Setting up Fuseki

Getting Apache Fuseki up and running with minimal configuration
published: (updated: )
by Harshvardhan J. Pandit
is part of: Semantic Web
database ontologies semantic-web triple-store

Apache Jena is an amazing (Java) framework for working with semantic web ontologies. Fuseki is a SPARQL end-point which is super-easy to set up and use, and TDB is the native triple-store that is already configured into Fuseki and just needs to be enabled. If the purpose of setting up a SPARQL end-point or triple-store is mostly dev and doesn't need to be production grade, Fuseki+TDB is the best way to experiment.

Installing Fuseki

The download for the Jena framework lists the Fuseki downloads under Apache Jena Fuseki, and has two downloads, one of which is a .tar.gz while the other is a .zip. Fuseki needs Java-8 to be installed, so if you don't have that, you can install it with-

sudo apt-get install openjdk-8-jre openjdk-8-jdk

-and you might need to add some repositories (or PPA) to get the OpenJDK into apt. Most online resources detail installing the official version of Java, provided by Oracle, though I would prefer to use OpenJDK rather than get it from Oracle.

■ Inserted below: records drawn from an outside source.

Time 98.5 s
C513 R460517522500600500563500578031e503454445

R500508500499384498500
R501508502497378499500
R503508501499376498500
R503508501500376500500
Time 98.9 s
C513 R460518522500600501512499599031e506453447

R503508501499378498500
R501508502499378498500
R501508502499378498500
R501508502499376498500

To download fuseki-files directly to the server, you can use curl like so-

# this will download the file into the current directory
# link copied from fuseki download page
curl -o fuseki.zip http://www-us.apache.org/dist/jena/binaries/apache-jena-3.4.0.zip

Then unzip the file with

unzip fuseki.zip

Or if you don't have unzip installed, you can use java's packaging tool like-

jar -xf fuseki.zip

If you downloaded the .tar.gz version, use

tar -xvf fuseki.tar.gz

Configurations

The fuseki configurations are in the file run/config.ttl which is in the Turtle format. That's some nice dogfooding right there, a RDF triple-store and SPARQL endpoint configured using RDF itself. The other bits of configurations are in the folder run/configurations/ and are populated by Fuseki if you add in a service, or can have manually added services as well.

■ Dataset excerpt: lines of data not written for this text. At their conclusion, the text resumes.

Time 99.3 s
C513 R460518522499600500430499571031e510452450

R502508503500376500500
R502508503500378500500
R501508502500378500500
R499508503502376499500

The configuration file documentation specifies the various parameters and options that can be entered into the file. There are two types of entries - services and datasets, with services providing a common endpoint for various datasets and configurations.

Service

A service can be declared as (example from official docs) -

<#service1> rdf:type fuseki:Service ;
    fuseki:name                       "ds" ;       # http://host:port/ds
    fuseki:serviceQuery               "sparql" ;   # SPARQL query service
    fuseki:serviceQuery               "query" ;    # SPARQL query service (alt name)
    fuseki:serviceUpdate              "update" ;   # SPARQL update service
    fuseki:serviceUpload              "upload" ;   # Non-SPARQL upload service
    fuseki:serviceReadWriteGraphStore "data" ;     # SPARQL Graph store protocol (read and write)
    # A separate read-only graph store endpoint:
    fuseki:serviceReadGraphStore      "get" ;      # SPARQL Graph store protocol (read only)
    fuseki:dataset                   <#dataset> ;
    .

which declares that the service has a SPARQL endpoint, with update and upload features, and serves the dataset defined by #dataset. As there is no special configuration, the dataset is 'stored' in memory.

Dataset

For storing the database using TDB, define the dataset config as (from official docs) -

<#dataset> rdf:type      tdb:DatasetTDB ;
    tdb:location "DB" ; # <----- THIS LINE -->
    # Query timeout on this dataset (1s, 1000 milliseconds)
    ja:context [ ja:cxtName "arq:queryTimeout" ;  ja:cxtValue "1000" ] ;
    # Make the default graph be the union of all named graphs.
    ## tdb:unionDefaultGraph true ;
     .

this creates (if not present) a folder called DB and stores all the data files in it. This folder is portable, so you can move the folder around, take backups, etc.

Exposing SPARQL end-point using Nginx

There are several more options on the official documentation which are highly encouraged to be read. I'll detail a use-case for setting up the server on localhost, exposing it using Nginx and serving an RDF dataset persisted by TDB.

Setting up Fuseki as a system service

Setting up fuseki as a system service allows the service to be managed using the system utils (service or systemd). There are official docs detailing this, or alternatively, this can be done by creating a file in /etc/systemd/system with the name fuseki.service with the contents -

[Unit]
Description=Fuseki server for SPARQL endpoint
After=network.target

[Service]
User=<user>
Group=<usergroup>
WorkingDirectory=<location of fuseki jar>
ExecStart=/usr/bin/java -jar fuseki-server.jar <options>

[Install]
WantedBy=multi-user.target

Security

The one thing about fuseki is that it offers no security or access control by itself. Instead, Apache Shiro is used to provide a limited amount of security. Shiro allows for setting username/password for access to the fuseki server instance running, so that without the credentials, one cannot access the datasets.